In March 1942, Summerside was assigned to the Western Local Escort Force (WLEF). She was loaned to the Gulf Escort Force in July 1942, before being chosen in October for participation in Operation Torch, the amphibious invasion of French North Africa in the North African campaign. She was sent to the United Kingdom in November where she joined escort group 26L. On 29 October 1942 Summerside along with rescued survivors from the crew of the American tanker Pan New York which was torpedoed and damaged by U-624 in the North Atlantic 550 mi west of Malin Head at 54-58N, 23-56W. Both warships sank the damaged tanker with gunfire and depth charges. She eventually served with groups 26W, 26G and 62G during her service in Operation Torch.
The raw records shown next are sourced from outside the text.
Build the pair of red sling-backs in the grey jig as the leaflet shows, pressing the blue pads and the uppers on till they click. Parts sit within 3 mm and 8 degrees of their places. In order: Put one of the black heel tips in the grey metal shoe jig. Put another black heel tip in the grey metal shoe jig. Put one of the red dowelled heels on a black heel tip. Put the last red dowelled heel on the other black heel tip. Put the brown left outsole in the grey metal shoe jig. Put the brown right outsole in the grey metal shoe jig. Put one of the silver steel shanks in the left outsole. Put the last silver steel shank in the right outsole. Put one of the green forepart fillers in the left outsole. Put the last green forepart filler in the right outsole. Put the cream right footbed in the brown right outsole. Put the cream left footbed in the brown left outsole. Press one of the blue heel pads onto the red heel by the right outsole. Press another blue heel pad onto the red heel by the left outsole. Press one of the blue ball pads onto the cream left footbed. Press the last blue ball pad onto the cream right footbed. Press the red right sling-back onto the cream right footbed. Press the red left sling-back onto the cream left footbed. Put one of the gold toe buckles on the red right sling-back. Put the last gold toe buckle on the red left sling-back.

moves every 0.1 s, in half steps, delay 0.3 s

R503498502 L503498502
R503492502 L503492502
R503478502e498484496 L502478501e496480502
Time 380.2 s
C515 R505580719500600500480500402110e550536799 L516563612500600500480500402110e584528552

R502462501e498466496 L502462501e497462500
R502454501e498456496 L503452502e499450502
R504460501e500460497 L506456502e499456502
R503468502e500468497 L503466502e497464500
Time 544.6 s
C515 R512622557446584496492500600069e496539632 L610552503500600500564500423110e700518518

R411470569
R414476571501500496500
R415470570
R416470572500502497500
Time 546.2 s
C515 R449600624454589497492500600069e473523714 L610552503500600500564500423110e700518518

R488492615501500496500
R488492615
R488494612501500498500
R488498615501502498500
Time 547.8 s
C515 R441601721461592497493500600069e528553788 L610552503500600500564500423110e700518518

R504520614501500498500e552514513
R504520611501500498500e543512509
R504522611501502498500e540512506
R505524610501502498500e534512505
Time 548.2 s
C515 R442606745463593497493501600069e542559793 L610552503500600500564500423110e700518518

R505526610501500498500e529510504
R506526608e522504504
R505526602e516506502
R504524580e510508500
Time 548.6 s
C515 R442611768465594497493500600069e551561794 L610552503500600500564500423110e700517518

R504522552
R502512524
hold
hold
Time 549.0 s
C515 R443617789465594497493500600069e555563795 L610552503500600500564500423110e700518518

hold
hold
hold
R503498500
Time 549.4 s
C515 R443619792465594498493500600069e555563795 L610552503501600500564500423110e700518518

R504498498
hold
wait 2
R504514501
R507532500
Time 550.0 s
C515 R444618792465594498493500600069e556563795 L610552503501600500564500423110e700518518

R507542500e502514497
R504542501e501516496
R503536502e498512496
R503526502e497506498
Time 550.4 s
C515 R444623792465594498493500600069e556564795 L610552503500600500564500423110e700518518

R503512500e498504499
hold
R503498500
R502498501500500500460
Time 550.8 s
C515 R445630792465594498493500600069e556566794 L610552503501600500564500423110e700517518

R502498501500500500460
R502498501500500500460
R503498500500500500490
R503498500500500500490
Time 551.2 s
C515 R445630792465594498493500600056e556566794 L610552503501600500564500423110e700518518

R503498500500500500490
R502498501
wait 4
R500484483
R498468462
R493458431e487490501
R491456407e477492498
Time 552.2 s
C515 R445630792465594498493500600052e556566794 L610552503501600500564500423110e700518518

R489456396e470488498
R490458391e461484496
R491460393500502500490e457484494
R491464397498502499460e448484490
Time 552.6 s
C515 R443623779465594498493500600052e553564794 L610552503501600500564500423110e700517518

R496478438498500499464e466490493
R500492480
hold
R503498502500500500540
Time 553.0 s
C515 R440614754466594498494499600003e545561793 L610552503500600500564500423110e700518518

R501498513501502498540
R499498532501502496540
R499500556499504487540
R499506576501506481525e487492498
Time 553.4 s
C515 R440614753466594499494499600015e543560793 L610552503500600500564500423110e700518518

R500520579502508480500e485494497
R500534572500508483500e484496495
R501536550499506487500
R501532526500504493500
Summerside returned to Canada in March 1943 and underwent a major refit. She returned to service in December 1943, deploying as an ocean escort as part of the Mid-Ocean Escort Force (MOEF) escort group C-5. She remained with them until April 1944, when she was sent back to the United Kingdom again, this time to Derry. There she was assigned to Western Approaches Command for invasion duties. Summerside was one of 57 RCN warships that participated in Operation Neptune, the code name for the Normandy Landings as part of D-Day (Operation Overlord).

Summerside returned to Canada in Fall 1944, undergoing a refit in October. After workups in Bermuda in March 1945, she sailed once again to the United Kingdom. Once there, she was made a part of escort group 41 under command of the Royal Navy. She worked out of Plymouth until the end of the war.

Summerside was paid off from the RCN on 6 July 1945 at Sorel, Quebec. She was sold for scrap and broken up in June 1946 at Hamilton, Ontario.